Mitraa works by slowing the growth of fungi that cause infection.
What are the common side effects of Mitraa?
Common side effects of Mitraa are include:
- Decreased urine output.
- increased thirst.
- irregular heartbeat.
- mood changes.
- muscle pain or cramps.
- numbness or tingling in the hands, feet, or lips.
- unusual tiredness or weakness.
Is Mitraa safe during pregnancy?
Mitraa should still be avoided during pregnancy, especially during the first trimester.
Is Mitraa safe during breastfeeding?
No information is available on the clinical use of Mitraa during breastfeeding. However, limited data indicate that maternal Mitraa produces levels in milk that are less than the 5 mg/kg daily doses that have been recommended to treat infants.

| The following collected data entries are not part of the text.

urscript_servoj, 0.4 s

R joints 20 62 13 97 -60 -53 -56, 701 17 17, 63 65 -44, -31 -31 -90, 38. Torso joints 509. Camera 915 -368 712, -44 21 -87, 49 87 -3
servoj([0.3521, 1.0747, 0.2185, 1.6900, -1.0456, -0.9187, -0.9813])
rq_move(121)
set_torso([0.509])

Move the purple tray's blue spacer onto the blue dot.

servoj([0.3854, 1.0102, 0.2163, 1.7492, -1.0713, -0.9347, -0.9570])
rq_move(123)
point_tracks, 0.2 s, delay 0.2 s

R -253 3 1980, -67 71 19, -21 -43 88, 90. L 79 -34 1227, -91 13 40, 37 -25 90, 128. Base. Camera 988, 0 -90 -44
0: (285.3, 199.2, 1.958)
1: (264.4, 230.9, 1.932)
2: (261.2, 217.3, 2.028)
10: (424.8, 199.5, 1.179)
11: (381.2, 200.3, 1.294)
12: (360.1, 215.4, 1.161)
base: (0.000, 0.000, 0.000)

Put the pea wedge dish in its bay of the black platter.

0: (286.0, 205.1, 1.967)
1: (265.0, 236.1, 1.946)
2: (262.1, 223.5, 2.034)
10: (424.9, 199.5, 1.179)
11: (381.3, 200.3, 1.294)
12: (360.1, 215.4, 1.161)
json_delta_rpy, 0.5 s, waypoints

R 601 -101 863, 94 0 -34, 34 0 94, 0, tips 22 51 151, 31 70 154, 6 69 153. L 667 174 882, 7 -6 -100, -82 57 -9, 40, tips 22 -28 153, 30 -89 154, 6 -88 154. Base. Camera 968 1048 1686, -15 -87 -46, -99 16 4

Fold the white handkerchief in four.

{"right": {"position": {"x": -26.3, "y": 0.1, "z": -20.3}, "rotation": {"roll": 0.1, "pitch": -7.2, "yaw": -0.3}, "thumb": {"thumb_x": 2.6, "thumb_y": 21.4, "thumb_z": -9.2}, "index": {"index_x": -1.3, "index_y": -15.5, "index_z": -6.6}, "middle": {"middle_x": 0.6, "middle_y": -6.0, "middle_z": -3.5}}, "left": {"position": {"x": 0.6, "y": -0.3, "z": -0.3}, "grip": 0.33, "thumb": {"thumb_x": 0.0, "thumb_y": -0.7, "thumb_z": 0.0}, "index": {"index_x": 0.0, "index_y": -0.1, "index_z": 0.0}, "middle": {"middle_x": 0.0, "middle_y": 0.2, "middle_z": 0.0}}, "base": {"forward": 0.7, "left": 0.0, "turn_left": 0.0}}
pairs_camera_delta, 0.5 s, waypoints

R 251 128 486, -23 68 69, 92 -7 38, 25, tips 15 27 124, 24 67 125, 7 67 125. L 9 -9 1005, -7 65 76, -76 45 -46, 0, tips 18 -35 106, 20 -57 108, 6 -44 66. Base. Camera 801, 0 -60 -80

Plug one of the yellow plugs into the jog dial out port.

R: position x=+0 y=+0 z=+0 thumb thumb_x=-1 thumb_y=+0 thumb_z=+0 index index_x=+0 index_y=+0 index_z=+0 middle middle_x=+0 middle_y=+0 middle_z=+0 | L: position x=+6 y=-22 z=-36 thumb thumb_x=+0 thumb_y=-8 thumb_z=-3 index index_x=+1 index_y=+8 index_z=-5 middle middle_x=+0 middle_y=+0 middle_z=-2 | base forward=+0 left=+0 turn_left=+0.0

Can I drink alcohol with Mitraa?
Avoid alcohol while taking this Mitraa.
Can I drive after taking Mitraa?
Avoid driving or hazardous activity until you know how this Mitraa will affect you. Your reactions could be impaired. Avoid taking antacids within 1 hour before or 2 hours after you take Mitraa.
When should be taken of Mitraa?
Mitraa capsules and tablets should be taken with a full meal. The oral liquid is best taken on an empty stomach.Take the tablets at the same time each day.
Can Mitraa be taken at night?
The capsules are taken during the night or after a full meal.
Why is Mitraa taken with food?
Food increases the absorption of Mitraa capsules but decreases the absorption of Mitraa oral solution. Capsules should be taken immediately after a full meal and the solution be taken on an empty stomach to ensure best results.
How long does Mitraa take to work ?
Mitraa takes around one to four weeks after treatment for its optimum action on the fungi that cause ringworm infections. It is essential to complete the dosage for the best results.
How long does Mitraa stay in my system?
Mitraa has a half-life of around 60 hours and therefore stays in the blood for a long time. Most of the drug elimination occurs through stool and urine. It may require two weeks for complete elimination.
Does Mitraa affect my immune system?
The anti-fungal agent Mitraa exerts immunosuppressive effects on alloreactivity but not on natural immunity in vitro.
Can Mitraa be taken long term?
The results show that Mitraa 100 mg/day is safe and efficient in the long-term treatment of fungal nail infections.
How long can I take Mitraa?
Mitraa oral solution is usually taken on an empty stomach once or twice a day for 1 to 4 weeks or sometimes longer.
Who should not take Mitraa?
You should not take Mitraa if you have ever had heart failure.If you have liver or kidney disease, you should not take Mitraa with colchicine, fesoterodine, or solifenacin.
What happens if I miss a dose?
Take the medicine as soon as you can, but skip the missed dose if it is almost time for your next dose. Do not take two doses at one time.
What happen if I overdose of Mitraa?
If you think you took too much Mitraa, call your doctor or local poison control center, or go to the nearest hospital emergency room right away.
What happen if I stop taking Mitraa suddenly ?
If you experience any of the following symptoms, stop taking Mitraa and call your doctor immediately: shortness of breath; coughing up white or pink phlegm; weakness; excessive tiredness; fast heartbeat; swelling of the feet, ankles, or legs; waking up at night; and sudden weight gain.
Is Mitraa bad for my liver?
Some people taking Mitraa have developed severe liver damage leading to liver transplant or death.